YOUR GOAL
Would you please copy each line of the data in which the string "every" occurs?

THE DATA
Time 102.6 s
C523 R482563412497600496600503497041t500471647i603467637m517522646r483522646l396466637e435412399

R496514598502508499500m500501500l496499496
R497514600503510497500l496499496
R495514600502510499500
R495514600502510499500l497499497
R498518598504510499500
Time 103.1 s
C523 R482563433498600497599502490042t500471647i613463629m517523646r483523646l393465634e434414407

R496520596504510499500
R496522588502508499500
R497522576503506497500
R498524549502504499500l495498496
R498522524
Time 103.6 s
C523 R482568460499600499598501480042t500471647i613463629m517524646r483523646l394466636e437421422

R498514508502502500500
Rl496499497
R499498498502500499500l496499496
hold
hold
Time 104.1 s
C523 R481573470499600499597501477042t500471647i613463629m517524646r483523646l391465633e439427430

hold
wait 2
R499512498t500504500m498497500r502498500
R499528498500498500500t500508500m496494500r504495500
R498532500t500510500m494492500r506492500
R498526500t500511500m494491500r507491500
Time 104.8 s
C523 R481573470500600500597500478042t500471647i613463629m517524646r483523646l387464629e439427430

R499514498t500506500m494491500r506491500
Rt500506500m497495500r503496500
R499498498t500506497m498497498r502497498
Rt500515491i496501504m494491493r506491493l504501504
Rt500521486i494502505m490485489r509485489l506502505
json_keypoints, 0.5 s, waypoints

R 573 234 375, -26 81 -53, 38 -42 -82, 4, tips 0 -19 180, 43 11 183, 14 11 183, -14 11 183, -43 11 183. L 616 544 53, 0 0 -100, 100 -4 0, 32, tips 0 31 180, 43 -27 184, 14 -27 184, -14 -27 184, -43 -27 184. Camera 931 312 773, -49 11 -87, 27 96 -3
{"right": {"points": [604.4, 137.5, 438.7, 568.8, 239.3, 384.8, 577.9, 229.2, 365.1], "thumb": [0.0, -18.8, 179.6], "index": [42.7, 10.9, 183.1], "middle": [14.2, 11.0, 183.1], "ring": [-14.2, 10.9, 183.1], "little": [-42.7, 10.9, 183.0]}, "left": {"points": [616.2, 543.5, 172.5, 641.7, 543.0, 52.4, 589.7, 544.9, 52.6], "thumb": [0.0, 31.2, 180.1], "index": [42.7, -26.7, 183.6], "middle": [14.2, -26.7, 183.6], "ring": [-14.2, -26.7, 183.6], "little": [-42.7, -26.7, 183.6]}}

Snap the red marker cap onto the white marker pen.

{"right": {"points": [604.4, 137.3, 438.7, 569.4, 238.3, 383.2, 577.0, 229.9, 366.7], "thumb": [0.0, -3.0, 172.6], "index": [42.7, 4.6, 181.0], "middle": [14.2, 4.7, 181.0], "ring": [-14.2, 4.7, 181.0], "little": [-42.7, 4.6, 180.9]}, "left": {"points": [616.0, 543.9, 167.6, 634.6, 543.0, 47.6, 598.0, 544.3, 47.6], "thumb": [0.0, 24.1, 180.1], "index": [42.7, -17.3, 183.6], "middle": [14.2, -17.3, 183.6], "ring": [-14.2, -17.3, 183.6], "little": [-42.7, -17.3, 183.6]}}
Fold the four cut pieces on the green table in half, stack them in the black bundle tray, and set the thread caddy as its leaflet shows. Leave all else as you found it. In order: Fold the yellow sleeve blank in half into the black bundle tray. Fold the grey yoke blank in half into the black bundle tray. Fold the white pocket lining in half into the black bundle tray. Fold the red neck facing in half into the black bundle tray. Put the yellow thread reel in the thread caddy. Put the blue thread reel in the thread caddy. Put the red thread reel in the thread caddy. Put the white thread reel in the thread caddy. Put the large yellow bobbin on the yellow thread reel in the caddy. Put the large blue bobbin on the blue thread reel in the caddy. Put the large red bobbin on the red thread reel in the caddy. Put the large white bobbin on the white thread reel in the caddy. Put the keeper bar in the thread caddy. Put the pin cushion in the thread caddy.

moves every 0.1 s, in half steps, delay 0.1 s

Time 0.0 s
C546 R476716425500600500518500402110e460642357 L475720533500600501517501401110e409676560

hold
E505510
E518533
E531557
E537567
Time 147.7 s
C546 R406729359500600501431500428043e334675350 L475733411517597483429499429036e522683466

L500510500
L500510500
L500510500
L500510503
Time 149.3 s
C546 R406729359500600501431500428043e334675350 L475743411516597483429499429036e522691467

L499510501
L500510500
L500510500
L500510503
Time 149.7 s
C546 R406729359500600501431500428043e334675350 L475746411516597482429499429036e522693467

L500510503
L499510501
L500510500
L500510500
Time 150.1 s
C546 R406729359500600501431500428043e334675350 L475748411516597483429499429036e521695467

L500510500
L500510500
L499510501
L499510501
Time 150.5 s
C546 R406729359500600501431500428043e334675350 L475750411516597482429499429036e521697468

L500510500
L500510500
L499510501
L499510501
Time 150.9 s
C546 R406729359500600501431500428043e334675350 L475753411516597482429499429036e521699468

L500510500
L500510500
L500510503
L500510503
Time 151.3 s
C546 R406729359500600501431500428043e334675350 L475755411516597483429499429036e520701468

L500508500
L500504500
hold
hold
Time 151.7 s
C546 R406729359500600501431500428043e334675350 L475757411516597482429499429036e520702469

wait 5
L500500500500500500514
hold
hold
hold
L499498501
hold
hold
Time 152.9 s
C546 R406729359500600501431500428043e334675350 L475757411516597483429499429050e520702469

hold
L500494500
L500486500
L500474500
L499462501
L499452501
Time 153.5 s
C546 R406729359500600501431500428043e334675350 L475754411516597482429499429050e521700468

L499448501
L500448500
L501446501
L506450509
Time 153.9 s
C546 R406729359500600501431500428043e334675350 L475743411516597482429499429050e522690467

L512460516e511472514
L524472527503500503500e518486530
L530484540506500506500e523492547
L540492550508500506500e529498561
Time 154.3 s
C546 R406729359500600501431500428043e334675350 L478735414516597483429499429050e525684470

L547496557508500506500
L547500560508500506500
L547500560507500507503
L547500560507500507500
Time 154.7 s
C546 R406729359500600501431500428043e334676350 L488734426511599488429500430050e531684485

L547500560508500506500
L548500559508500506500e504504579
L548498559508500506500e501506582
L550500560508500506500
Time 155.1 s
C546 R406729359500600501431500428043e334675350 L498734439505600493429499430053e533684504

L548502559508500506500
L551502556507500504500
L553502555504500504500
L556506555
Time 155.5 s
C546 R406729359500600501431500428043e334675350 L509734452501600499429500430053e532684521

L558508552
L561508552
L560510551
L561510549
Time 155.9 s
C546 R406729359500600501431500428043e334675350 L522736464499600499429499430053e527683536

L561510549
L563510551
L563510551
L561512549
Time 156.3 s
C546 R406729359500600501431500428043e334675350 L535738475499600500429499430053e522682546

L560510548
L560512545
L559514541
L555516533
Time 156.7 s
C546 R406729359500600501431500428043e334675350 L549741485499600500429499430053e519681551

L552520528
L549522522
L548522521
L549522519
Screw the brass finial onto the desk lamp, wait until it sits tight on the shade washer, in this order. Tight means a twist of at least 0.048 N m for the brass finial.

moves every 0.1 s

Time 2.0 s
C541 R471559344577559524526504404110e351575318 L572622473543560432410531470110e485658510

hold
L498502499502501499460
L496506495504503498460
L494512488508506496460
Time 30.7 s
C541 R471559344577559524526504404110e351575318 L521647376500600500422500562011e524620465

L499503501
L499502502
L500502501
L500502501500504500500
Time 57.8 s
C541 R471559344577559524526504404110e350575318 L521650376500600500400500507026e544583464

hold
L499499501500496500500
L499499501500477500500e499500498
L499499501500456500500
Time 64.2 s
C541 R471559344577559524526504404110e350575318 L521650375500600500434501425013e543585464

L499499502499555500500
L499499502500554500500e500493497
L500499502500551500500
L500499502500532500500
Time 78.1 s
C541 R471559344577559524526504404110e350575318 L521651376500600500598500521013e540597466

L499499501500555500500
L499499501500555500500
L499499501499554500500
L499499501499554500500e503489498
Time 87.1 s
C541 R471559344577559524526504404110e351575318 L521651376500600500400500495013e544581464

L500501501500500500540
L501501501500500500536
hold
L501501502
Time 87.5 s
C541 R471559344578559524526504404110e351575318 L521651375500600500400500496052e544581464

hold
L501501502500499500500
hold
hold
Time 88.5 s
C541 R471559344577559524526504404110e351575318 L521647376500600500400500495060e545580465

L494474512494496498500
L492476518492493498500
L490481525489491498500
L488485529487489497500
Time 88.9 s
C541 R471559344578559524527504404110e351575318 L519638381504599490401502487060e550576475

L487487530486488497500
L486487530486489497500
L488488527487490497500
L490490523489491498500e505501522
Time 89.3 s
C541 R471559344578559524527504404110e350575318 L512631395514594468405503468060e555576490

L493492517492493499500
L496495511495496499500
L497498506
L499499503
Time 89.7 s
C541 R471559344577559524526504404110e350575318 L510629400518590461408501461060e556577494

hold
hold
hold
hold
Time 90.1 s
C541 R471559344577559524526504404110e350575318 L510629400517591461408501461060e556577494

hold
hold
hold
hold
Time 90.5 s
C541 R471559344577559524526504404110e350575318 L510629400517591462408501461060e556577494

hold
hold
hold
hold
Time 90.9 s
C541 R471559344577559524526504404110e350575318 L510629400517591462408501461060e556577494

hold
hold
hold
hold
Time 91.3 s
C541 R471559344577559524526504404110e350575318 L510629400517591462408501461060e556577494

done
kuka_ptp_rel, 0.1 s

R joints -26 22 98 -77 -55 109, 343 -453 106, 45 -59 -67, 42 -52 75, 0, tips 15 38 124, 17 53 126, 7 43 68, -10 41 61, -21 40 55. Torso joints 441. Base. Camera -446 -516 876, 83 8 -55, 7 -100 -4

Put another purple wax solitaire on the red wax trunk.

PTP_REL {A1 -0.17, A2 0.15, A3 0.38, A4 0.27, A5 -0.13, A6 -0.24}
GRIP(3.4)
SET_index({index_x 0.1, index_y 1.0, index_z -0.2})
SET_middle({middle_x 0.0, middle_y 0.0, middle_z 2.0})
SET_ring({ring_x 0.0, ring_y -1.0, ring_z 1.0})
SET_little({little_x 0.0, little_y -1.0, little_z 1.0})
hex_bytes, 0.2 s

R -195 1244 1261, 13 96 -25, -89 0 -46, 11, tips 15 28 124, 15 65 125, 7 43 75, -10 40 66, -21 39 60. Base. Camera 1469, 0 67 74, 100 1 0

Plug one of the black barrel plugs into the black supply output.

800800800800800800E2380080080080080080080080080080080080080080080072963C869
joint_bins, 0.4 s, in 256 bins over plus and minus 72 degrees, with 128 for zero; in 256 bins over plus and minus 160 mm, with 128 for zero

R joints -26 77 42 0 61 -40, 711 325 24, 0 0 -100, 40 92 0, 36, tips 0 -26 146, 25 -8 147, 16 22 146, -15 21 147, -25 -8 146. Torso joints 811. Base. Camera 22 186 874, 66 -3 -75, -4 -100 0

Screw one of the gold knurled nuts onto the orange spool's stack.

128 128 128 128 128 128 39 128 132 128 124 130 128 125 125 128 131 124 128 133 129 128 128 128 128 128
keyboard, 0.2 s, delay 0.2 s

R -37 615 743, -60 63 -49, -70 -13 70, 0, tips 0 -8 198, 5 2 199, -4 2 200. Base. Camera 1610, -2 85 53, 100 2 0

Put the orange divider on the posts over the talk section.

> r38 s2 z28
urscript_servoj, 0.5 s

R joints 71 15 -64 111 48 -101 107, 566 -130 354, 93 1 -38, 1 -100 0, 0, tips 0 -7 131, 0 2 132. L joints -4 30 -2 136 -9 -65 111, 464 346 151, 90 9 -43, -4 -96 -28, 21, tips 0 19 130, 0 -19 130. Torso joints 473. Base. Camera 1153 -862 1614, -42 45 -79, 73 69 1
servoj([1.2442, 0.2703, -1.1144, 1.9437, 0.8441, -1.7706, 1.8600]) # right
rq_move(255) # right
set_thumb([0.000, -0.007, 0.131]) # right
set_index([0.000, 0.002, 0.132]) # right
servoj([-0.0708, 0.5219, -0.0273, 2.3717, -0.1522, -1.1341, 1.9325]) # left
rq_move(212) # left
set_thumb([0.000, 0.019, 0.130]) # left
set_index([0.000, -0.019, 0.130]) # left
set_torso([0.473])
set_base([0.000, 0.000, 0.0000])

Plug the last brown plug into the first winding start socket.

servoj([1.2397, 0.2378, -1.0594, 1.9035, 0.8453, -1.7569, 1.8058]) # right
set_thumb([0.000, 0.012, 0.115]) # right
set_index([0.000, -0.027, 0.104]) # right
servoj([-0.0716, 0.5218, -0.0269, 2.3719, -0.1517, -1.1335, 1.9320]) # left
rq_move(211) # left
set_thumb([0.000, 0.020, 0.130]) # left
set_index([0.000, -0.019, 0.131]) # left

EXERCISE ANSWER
moves every 0.1 s, in half steps, delay 0.1 s
moves every 0.1 s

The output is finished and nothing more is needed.